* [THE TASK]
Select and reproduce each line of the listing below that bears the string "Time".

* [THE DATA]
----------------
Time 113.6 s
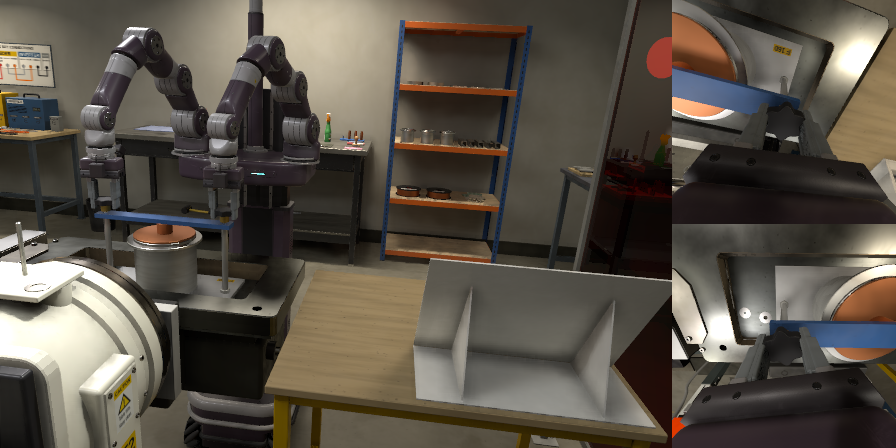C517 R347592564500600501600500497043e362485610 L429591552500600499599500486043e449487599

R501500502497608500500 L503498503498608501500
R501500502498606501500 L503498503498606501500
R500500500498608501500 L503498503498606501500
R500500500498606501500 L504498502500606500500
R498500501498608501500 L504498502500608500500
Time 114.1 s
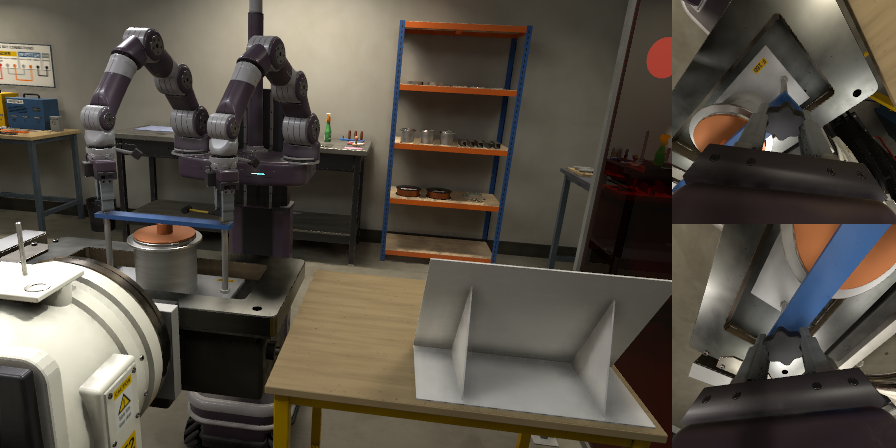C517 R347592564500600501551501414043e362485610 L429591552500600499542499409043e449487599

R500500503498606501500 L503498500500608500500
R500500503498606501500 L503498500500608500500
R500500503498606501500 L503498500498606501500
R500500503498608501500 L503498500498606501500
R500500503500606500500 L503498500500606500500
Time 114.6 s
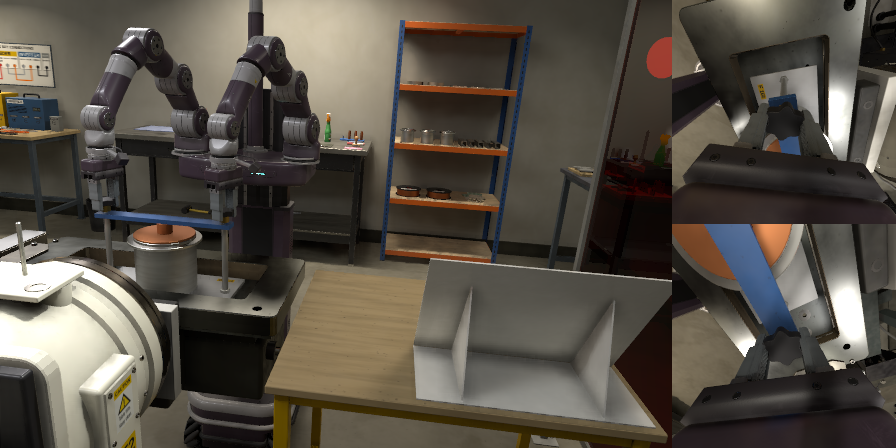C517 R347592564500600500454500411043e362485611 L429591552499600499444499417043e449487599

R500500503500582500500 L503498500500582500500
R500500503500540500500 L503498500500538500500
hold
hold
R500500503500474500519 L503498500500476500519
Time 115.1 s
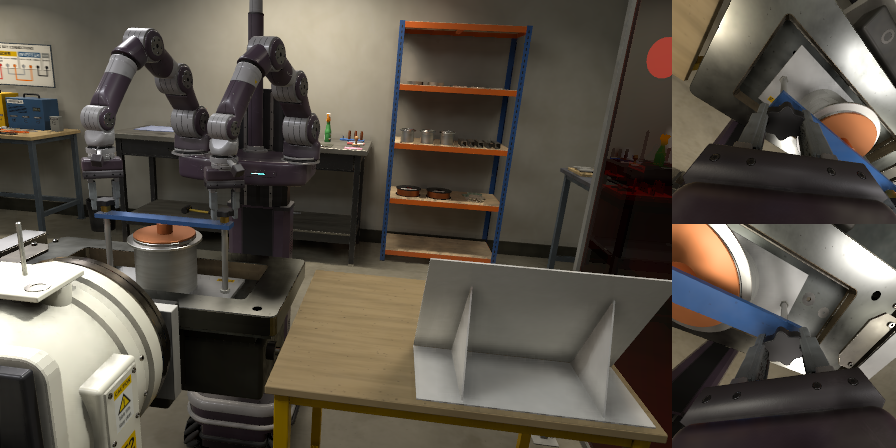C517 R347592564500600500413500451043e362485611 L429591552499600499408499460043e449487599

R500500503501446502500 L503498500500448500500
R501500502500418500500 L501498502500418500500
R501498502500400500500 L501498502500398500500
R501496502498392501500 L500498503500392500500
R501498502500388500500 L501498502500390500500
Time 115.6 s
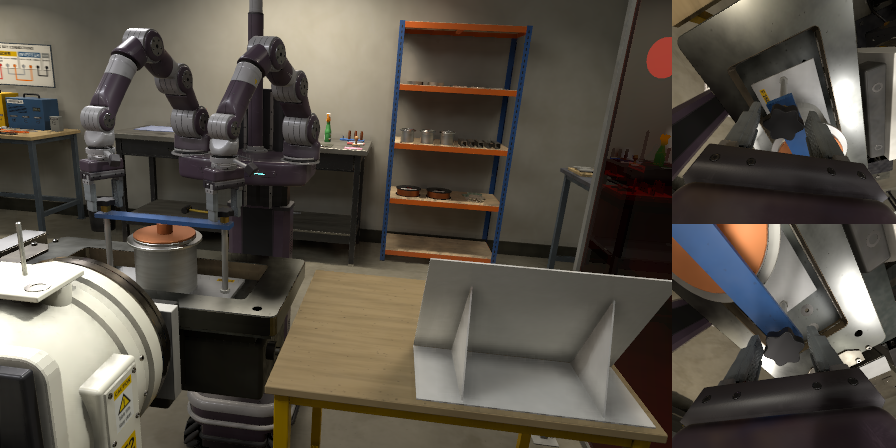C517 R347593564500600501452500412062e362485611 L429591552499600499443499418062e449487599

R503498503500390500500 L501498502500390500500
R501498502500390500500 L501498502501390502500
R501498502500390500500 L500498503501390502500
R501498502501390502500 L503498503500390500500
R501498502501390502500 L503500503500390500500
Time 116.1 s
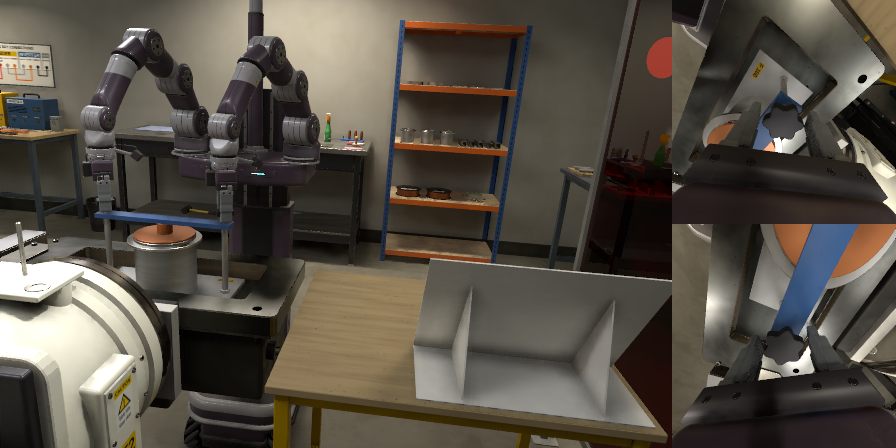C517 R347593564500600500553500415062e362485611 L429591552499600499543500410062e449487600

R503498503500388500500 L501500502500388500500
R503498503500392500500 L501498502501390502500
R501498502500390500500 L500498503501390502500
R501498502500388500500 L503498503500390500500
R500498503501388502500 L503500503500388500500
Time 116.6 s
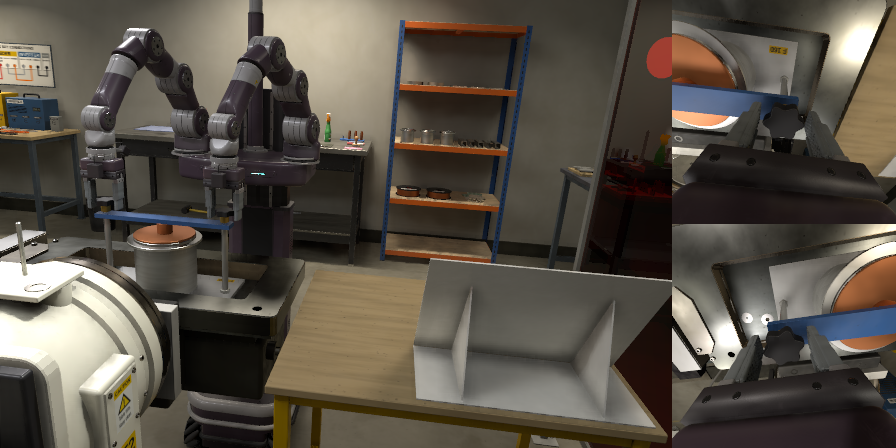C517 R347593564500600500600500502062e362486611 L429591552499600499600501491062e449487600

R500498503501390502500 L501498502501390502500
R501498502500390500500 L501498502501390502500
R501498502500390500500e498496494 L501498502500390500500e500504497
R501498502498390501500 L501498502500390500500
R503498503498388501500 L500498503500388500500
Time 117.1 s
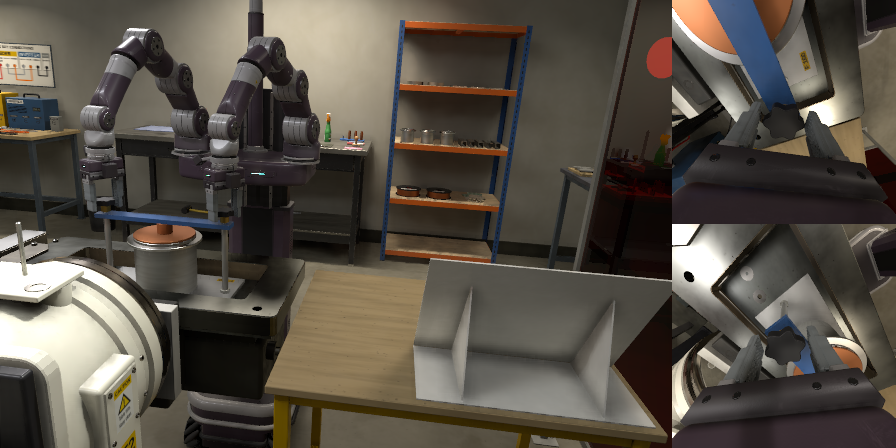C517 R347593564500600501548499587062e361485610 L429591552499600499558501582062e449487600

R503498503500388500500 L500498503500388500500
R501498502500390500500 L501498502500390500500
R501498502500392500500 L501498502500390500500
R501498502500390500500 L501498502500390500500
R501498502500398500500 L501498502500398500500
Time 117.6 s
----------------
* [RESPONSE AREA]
Time 113.6 s
Time 114.1 s
Time 114.6 s
Time 115.1 s
Time 115.6 s
Time 116.1 s
Time 116.6 s
Time 117.1 s
Time 117.6 s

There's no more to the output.